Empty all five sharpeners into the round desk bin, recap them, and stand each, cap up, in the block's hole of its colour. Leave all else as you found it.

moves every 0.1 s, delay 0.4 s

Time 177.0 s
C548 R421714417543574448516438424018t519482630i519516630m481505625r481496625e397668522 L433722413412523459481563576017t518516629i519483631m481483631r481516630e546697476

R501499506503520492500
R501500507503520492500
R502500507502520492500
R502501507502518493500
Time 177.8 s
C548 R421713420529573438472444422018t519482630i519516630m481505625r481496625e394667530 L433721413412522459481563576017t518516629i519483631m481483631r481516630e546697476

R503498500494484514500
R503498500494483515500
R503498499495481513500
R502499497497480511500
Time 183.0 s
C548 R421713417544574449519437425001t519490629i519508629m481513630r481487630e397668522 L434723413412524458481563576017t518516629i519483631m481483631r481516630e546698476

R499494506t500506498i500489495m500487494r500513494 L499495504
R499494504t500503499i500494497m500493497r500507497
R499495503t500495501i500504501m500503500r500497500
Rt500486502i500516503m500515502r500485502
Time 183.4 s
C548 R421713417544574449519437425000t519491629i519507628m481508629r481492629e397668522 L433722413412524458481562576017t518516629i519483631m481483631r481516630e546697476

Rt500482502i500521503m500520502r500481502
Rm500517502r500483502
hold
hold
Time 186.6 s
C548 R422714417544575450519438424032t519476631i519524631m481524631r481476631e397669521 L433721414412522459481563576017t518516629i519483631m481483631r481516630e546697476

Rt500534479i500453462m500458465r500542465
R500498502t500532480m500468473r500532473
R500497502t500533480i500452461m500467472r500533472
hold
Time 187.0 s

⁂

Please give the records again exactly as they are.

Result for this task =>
Empty all five sharpeners into the round desk bin, recap them, and stand each, cap up, in the block's hole of its colour. Leave all else as you found it.

moves every 0.1 s, delay 0.4 s

Time 177.0 s
C548 R421714417543574448516438424018t519482630i519516630m481505625r481496625e397668522 L433722413412523459481563576017t518516629i519483631m481483631r481516630e546697476

R501499506503520492500
R501500507503520492500
R502500507502520492500
R502501507502518493500
Time 177.8 s
C548 R421713420529573438472444422018t519482630i519516630m481505625r481496625e394667530 L433721413412522459481563576017t518516629i519483631m481483631r481516630e546697476

R503498500494484514500
R503498500494483515500
R503498499495481513500
R502499497497480511500
Time 183.0 s
C548 R421713417544574449519437425001t519490629i519508629m481513630r481487630e397668522 L434723413412524458481563576017t518516629i519483631m481483631r481516630e546698476

R499494506t500506498i500489495m500487494r500513494 L499495504
R499494504t500503499i500494497m500493497r500507497
R499495503t500495501i500504501m500503500r500497500
Rt500486502i500516503m500515502r500485502
Time 183.4 s
C548 R421713417544574449519437425000t519491629i519507628m481508629r481492629e397668522 L433722413412524458481562576017t518516629i519483631m481483631r481516630e546697476

Rt500482502i500521503m500520502r500481502
Rm500517502r500483502
hold
hold
Time 186.6 s
C548 R422714417544575450519438424032t519476631i519524631m481524631r481476631e397669521 L433721414412522459481563576017t518516629i519483631m481483631r481516630e546697476

Rt500534479i500453462m500458465r500542465
R500498502t500532480m500468473r500532473
R500497502t500533480i500452461m500467472r500533472
hold
Time 187.0 s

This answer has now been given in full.